The letter is, of course, not the case but the statement of the alternative puts in relief the fact that in devising a board of trustees for our journal of social work we have not made it up of social workers or even included a representative number of them. This, I feel, [is] a fundamental flaw; due, I believe, to the fact that some of those whose limited interests are in other fields give so unstintedly not only of their leisure but of their working hours to social work.

To meet those five points I have one very simple suggestion to make and one which I can make quite freely in that it does not concern myself. It is this: Add Mr. Devine, Prof. Taylor and Miss Addams to the voting board. Whether this should be done by dropping some of those already considered [page 6] or by increasing the size of the board to thirteen, you would be in the best position to judge. These three editors will not bring money resources into the board of trustees like some of the proposed new members; but their ability to raise money has been demonstrated in the past as it will in the future. Like [you] and Mr. Glenn, they would bring resources both of means and mind to the responsible group. They, above all others, have and are investing themselves steadfastly in The Survey. They stand for it in people's minds. They will bring to its councils distinctly the point of view of those whose daily work is with human needs and democratic aspiration -- is with people; they are all three Westerners, yet they will be able to meet monthly with fair regularity, while only one out of ten of the board named are Westerners. They will hold joint membership in the editorial and legislative groups; and they are social workers of the first caliber.

If we were launching <The> Survey as a new undertaking, we would consider ourselves fortunate beyond measure if at the outset we could enlist these three people in the venture. Let's conserve this [resource.] In you and Mr. Glenn and Mr. White, the large investment which the C.O.S. and the Russell Sage Foundation have made in The Survey will have most exceptional stewards; and I should be eager to resist any effort to fail to give those contributions and investment of judgment and resources adequate representation. Such representation is essential if the parent body is to safely entrust a venture freighted with such possibilities as The Survey to a new and independent board.

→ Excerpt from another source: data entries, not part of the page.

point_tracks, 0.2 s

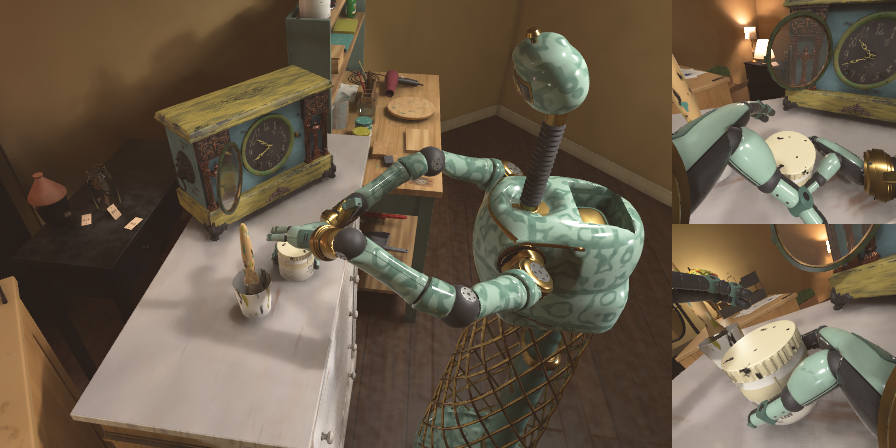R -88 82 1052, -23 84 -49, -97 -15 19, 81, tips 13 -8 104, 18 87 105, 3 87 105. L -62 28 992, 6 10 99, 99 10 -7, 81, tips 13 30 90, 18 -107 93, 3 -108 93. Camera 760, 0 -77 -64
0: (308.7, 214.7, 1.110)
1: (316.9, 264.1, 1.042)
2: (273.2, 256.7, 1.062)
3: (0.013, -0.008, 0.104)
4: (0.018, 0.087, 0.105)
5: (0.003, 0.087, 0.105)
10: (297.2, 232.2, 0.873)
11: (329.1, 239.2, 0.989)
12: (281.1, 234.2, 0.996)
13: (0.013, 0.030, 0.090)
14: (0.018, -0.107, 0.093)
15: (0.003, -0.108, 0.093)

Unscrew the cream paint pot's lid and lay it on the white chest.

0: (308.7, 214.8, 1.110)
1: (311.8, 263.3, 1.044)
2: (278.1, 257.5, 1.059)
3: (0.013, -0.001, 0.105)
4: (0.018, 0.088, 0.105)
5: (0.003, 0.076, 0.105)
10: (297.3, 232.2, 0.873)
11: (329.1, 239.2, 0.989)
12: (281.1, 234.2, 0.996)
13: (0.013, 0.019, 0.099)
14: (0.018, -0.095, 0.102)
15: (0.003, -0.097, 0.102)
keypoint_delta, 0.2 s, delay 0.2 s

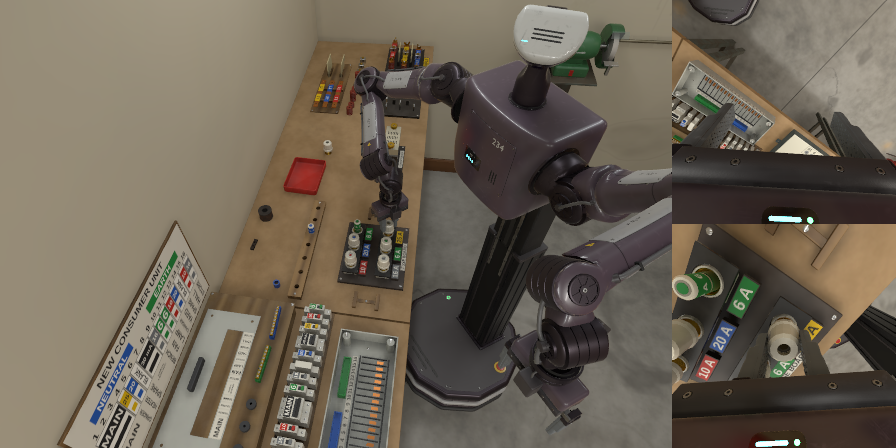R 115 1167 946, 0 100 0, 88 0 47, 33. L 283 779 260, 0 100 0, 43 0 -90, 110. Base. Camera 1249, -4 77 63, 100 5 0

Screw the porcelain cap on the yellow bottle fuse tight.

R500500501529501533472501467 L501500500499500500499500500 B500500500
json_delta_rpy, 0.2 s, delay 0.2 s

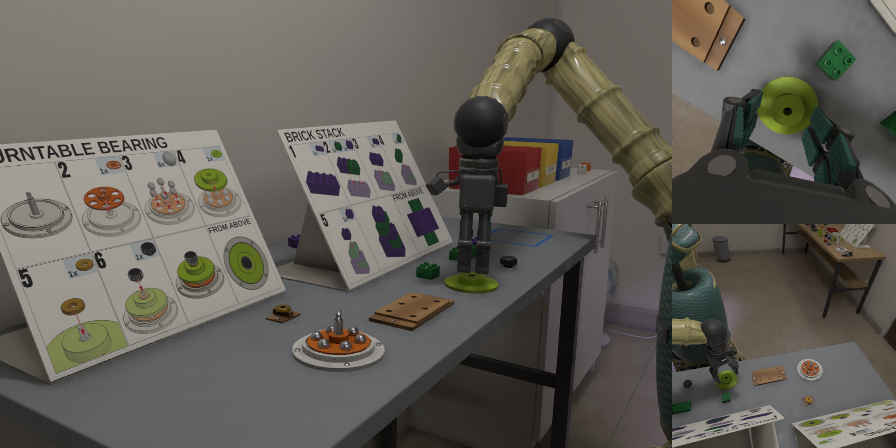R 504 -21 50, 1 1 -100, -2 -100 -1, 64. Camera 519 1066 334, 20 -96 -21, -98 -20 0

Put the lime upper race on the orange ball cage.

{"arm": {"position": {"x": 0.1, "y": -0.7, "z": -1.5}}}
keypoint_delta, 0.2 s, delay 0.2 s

In the same way, I feel that Mr. Devine, Prof. Taylor and Miss Addams will stand in a special sense for the great body of fellow contributors who have made the venture possible and give it its reach. To those two groups we may add recruits to give the venture breadth and backing; but in them lie the inherent sources of its strength. They give assurance as [page 7] to its fruition; not only in that they will relate the new venture naturally to the organic elements which have gone into it, but in the constructive elements they have to offer which will project it into the future.

My brother agrees with me heartily in all this. He reminds me that your original suggestion at the Century was that "Devine and the two Kelloggs" be voting members of the board. The two Kelloggs agree with you as to Mr. Devine's membership, and urge that Miss Addams and Prof. Taylor be the other two staff members.